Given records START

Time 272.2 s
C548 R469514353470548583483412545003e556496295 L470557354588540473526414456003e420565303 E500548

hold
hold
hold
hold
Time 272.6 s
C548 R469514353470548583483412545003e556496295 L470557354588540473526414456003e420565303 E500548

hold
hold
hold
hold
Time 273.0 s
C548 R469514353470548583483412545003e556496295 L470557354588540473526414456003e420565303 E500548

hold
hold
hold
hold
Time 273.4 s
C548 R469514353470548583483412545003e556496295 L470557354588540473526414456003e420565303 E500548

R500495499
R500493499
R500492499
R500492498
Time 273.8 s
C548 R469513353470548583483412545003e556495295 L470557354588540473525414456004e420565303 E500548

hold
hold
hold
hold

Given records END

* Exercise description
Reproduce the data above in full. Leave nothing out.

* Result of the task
Time 272.2 s
C548 R469514353470548583483412545003e556496295 L470557354588540473526414456003e420565303 E500548

hold
hold
hold
hold
Time 272.6 s
C548 R469514353470548583483412545003e556496295 L470557354588540473526414456003e420565303 E500548

hold
hold
hold
hold
Time 273.0 s
C548 R469514353470548583483412545003e556496295 L470557354588540473526414456003e420565303 E500548

hold
hold
hold
hold
Time 273.4 s
C548 R469514353470548583483412545003e556496295 L470557354588540473526414456003e420565303 E500548

R500495499
R500493499
R500492499
R500492498
Time 273.8 s
C548 R469513353470548583483412545003e556495295 L470557354588540473525414456004e420565303 E500548

hold
hold
hold
hold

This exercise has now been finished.